Plenty of times people go to the movies hoping to see the next best thing. The desire to be wowed can get the in the way of enjoying lighter fare. Apparently something simply being “fun” isn’t good enough these days. Too often it’s viewed as a dirty word. Whatever negative weight may be carried with it, is a product of those who only use it as such. More often than not, it should be seen as crutch in need of being embraced. Specially if you couple it with a phrase like “delightful”. In truth, that’s the best and only way to describe the feeling that’s conveyed by Heavy Trip. While it dove-tails into vignettes a few times, everything is kept afloat by a goofy, well natured cast, always eager to please, without resorting to mawkishness.
The last handful of years has seen a rise of Heavy Metal-comedies. Some better than others. Heavy Trip would have been more of the same, were it not made with an earnestness, not just in it’s approach to subject matter, but to the townspeople effected by the events of the film. While never as outright absurd or raunchy, if you’re a fan of Klown, the New Kids movies, or Super Troopers, you’ll be in good company. Make no mistake, it isn’t as quotable or in your face as those movies, more of a cousin sharing some of the same dna. In no way does that make it any less worth your attention. Actually, it may cause it to appeal to a wider range of audiences. Even the “metal” aspect of the film isn’t done to a degree to be overbearing.

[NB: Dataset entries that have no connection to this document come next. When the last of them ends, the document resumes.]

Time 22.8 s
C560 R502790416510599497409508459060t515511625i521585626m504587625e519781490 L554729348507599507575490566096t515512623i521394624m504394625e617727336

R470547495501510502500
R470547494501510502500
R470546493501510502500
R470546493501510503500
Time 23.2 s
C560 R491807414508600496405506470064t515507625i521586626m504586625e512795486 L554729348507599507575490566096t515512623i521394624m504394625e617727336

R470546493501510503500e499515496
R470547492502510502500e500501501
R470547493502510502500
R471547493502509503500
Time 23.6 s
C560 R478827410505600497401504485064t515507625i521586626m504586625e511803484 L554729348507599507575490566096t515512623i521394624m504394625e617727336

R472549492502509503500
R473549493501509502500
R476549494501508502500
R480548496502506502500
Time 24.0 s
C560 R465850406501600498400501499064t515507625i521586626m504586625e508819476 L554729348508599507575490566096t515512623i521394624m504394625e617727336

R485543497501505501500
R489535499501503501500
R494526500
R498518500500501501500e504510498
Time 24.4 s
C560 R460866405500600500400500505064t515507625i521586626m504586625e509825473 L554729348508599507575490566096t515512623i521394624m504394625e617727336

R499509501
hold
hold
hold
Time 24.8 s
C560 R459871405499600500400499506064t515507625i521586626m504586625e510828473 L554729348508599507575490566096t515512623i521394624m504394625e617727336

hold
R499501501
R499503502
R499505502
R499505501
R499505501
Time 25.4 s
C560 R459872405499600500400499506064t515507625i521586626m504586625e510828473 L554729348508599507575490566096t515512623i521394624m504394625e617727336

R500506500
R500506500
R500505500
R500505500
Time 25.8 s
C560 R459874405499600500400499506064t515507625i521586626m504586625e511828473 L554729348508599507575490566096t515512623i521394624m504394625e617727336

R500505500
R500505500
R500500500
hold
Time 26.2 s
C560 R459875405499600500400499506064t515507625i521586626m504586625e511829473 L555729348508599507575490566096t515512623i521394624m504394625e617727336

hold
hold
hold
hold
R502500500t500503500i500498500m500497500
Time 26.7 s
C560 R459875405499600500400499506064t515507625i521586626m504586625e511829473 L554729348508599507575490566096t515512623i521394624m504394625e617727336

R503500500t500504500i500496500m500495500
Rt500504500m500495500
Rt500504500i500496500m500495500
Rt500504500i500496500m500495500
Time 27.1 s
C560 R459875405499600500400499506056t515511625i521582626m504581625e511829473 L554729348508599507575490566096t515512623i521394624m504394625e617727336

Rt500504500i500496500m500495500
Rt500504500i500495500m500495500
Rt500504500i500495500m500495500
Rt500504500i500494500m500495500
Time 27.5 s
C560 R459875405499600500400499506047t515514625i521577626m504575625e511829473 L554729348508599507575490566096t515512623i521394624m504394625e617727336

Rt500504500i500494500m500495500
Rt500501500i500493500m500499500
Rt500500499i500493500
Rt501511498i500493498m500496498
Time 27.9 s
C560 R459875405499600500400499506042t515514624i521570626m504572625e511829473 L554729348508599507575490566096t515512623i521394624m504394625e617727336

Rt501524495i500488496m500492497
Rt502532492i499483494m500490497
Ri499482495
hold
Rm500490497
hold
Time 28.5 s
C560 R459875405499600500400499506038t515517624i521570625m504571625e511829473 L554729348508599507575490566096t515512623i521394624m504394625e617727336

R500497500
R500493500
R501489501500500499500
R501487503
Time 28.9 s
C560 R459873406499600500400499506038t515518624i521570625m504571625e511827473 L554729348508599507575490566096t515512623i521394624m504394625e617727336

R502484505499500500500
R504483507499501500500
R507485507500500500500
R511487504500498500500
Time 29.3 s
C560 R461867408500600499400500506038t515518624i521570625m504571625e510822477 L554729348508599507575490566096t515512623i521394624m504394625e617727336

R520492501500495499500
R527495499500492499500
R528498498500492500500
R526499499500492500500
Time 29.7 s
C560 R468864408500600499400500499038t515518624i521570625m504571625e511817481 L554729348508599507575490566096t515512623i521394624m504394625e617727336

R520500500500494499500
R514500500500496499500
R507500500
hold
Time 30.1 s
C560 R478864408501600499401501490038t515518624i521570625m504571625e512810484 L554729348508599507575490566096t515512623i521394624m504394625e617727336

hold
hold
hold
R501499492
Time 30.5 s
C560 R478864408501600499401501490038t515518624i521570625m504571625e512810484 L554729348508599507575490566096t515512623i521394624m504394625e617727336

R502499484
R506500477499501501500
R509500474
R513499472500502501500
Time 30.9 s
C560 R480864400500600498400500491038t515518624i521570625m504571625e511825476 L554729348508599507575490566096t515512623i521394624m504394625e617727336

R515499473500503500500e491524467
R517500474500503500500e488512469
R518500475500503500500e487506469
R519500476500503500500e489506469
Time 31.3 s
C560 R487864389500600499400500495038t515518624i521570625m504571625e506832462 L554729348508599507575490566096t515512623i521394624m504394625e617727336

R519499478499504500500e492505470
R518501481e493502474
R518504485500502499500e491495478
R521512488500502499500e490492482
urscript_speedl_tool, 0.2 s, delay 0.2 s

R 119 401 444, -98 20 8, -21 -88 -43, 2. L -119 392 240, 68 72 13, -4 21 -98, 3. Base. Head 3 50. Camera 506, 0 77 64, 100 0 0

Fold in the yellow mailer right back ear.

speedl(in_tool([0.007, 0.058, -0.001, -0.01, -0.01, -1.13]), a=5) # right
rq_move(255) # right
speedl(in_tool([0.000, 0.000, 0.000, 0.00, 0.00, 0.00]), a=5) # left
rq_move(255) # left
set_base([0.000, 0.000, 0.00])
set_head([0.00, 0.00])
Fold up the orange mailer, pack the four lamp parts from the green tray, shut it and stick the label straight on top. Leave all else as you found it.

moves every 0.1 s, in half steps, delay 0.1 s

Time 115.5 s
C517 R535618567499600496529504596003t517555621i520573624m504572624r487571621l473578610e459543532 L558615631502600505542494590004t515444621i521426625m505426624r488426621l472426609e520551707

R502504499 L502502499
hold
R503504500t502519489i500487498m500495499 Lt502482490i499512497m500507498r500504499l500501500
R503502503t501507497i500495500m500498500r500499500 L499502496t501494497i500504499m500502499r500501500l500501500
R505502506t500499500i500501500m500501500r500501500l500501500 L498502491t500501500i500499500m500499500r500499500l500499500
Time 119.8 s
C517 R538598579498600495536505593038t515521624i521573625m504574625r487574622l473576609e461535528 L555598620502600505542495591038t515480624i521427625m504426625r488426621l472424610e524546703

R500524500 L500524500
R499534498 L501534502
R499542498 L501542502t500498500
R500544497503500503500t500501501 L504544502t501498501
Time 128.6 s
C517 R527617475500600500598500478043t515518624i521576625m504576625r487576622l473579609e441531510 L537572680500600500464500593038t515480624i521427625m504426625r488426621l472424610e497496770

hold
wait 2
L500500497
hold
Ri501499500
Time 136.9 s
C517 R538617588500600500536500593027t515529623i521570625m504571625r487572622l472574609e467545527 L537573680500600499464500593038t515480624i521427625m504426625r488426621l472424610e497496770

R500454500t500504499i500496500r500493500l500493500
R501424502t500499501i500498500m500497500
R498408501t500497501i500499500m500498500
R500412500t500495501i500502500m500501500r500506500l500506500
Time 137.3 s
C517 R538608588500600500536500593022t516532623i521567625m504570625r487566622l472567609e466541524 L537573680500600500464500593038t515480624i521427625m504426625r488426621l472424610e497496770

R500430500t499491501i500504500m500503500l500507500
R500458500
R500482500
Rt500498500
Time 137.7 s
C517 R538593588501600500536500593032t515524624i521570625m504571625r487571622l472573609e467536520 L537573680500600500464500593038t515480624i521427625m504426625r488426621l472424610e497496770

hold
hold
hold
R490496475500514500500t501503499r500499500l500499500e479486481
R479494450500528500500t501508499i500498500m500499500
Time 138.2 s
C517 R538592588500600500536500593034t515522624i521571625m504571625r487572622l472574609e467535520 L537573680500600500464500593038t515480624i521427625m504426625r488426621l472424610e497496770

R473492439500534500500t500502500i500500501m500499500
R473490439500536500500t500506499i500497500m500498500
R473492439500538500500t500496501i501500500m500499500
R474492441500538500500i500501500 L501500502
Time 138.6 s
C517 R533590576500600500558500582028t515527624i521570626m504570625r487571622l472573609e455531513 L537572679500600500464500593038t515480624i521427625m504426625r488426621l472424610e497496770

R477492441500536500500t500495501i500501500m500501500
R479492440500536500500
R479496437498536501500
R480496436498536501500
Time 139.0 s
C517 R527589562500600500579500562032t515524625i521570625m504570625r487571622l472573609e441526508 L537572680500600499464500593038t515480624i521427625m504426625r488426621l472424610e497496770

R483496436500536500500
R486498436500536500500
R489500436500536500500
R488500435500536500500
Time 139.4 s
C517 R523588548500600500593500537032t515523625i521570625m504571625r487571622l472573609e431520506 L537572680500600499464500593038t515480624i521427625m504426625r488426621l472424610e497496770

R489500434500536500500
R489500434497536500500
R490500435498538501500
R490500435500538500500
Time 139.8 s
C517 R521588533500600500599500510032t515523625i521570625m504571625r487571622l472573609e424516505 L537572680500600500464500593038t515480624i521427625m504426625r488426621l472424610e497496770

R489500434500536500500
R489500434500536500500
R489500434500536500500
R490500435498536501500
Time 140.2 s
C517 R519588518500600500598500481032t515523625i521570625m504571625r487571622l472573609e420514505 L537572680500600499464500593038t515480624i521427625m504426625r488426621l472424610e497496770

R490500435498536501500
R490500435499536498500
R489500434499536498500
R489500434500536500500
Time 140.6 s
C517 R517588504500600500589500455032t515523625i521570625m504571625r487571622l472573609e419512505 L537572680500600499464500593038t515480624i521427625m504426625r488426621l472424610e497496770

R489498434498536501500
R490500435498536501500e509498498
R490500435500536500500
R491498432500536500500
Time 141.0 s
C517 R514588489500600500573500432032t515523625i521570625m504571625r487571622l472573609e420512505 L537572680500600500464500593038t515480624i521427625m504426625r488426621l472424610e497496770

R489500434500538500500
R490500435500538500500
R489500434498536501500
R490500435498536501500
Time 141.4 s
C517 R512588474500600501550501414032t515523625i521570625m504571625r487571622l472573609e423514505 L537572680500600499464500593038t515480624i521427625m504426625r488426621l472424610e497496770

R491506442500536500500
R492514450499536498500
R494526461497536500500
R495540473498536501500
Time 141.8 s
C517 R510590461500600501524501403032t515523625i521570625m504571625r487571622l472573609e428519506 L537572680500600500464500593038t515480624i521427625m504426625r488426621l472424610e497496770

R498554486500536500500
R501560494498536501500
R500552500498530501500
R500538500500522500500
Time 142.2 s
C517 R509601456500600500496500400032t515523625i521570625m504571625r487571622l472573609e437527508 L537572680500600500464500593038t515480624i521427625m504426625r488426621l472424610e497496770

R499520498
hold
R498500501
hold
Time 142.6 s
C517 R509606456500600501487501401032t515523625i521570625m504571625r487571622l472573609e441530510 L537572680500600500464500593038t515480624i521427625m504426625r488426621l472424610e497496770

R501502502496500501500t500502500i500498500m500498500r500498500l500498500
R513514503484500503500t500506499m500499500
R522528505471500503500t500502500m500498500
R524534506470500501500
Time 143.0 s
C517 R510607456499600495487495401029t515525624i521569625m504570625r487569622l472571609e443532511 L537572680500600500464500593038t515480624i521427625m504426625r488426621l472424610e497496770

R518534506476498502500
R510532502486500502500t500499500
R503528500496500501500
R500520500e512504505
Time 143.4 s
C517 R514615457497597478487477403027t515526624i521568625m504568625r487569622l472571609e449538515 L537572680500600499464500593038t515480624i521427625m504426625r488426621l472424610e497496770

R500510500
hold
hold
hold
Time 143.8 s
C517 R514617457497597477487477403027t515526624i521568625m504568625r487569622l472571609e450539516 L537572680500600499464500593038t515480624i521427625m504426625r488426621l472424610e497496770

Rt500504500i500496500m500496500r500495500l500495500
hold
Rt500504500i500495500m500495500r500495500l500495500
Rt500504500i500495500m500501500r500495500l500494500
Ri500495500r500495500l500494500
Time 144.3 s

Turo (Johannes Holopainen) is the definition of an ambitious slacker. He works away his days at what seems to be a cross between a retirement home and insane asylum. Long ago he and his friends had a dream of being in a band. They achieved that goal easily, yet have spent the past 12 years practicing in the basement of guitarist Lotvonen’s (Samuli Jaskio) family Reindeer Slaughterhouse.
The rest of the band also seem happy with their minor places in life. Bassist Pasi (Max Ovaska) has total recall when it comes to metal music, which isn’t much use as a local librarian. Jynkky (Antti Heikkinen) is the one with a “semi-functioning” set of wheels. who’s also been pronounced dead twice before. After a chance (and drastic) encounter with the promoter of a Norwegian Metal Festival, the town quickly changes their opinion of the band of misfits. Embracing them like prodigal sons, though may be doing so prematurely.
Heavy Trip is the rare film that leans into predictably, almost as a badge of honor. It doesn’t shy from the fact that like Impaled Rektum (a name that comes with great consternation), it wants to make the most of what may be one shot at the big time. Those looking for a big message, or endless shenanigans may be disappointed, though. Sights are more so focused on lighter fare. In many ways that’s partially due to the fact that the movie feels unstuck in time. While cell phones are used, people walk around with tape players, no one uses the internet and the prevailing vibe is that of “retro-chic”. A welcome change in an age where crassness seems paramount. That’s no small feat and automatically make first time feature directors Jusso Laatio and Jukka Vidgren one’s to keep an eye on, in the international scene.
The glue that keeps everything together is a cast made up of endearing takes on regular stock charaters. There’s the love interest Mia (Minka Kuustonen) who has an independent streak just waiting to defy her cop father. The “villain” feels ripped straight from an 80’s comedy, oozing sleaze and immaturity, using his minor success to intimidate those he views as lesser. Then there’s the band mates themselves. Each of them plays an important cog in a machine that glides rather smoothly, with few bumps getting in the way, Out of the foursome Jynkky and Pasi (sorry, “Xytrax”) make the biggest impressions. Each of them are a study in over-the-top slapstick and stoic reserve, respectively.
Heavy Trip is the kind of movie you put on in the background when in desperate need of a smile. The joy is infectious, even though it never aspires to be ground-breaking. That’s fine and appreciated. Sticking through the movie leads to a third act that borders on full on insanity that the directors are best to explore in a full feature. It won’t win any awards and will fly under the radar for most that live in America. Yet take a chance and seek the film out. A movie like this is a rare commodity these days. Sometimes just being entertaining is a win all itself.